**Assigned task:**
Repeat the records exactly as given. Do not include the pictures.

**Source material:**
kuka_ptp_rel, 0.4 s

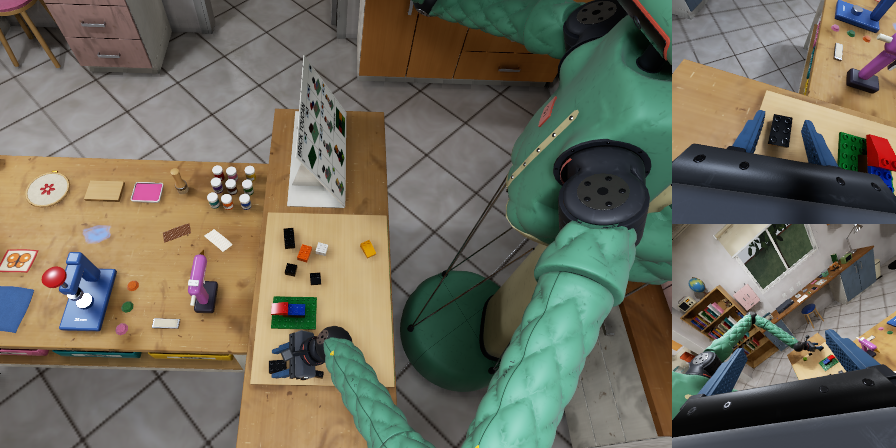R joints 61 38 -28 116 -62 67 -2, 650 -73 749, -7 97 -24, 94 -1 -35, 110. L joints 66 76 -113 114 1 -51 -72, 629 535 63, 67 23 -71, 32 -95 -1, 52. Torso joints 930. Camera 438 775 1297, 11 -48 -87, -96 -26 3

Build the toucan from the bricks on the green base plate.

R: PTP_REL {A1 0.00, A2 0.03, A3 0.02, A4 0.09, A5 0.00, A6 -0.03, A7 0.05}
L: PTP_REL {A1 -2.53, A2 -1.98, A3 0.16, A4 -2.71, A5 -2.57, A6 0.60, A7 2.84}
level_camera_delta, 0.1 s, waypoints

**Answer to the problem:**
kuka_ptp_rel, 0.4 s

R joints 61 38 -28 116 -62 67 -2, 650 -73 749, -7 97 -24, 94 -1 -35, 110. L joints 66 76 -113 114 1 -51 -72, 629 535 63, 67 23 -71, 32 -95 -1, 52. Torso joints 930. Camera 438 775 1297, 11 -48 -87, -96 -26 3

Build the toucan from the bricks on the green base plate.

R: PTP_REL {A1 0.00, A2 0.03, A3 0.02, A4 0.09, A5 0.00, A6 -0.03, A7 0.05}
L: PTP_REL {A1 -2.53, A2 -1.98, A3 0.16, A4 -2.71, A5 -2.57, A6 0.60, A7 2.84}
level_camera_delta, 0.1 s, waypoints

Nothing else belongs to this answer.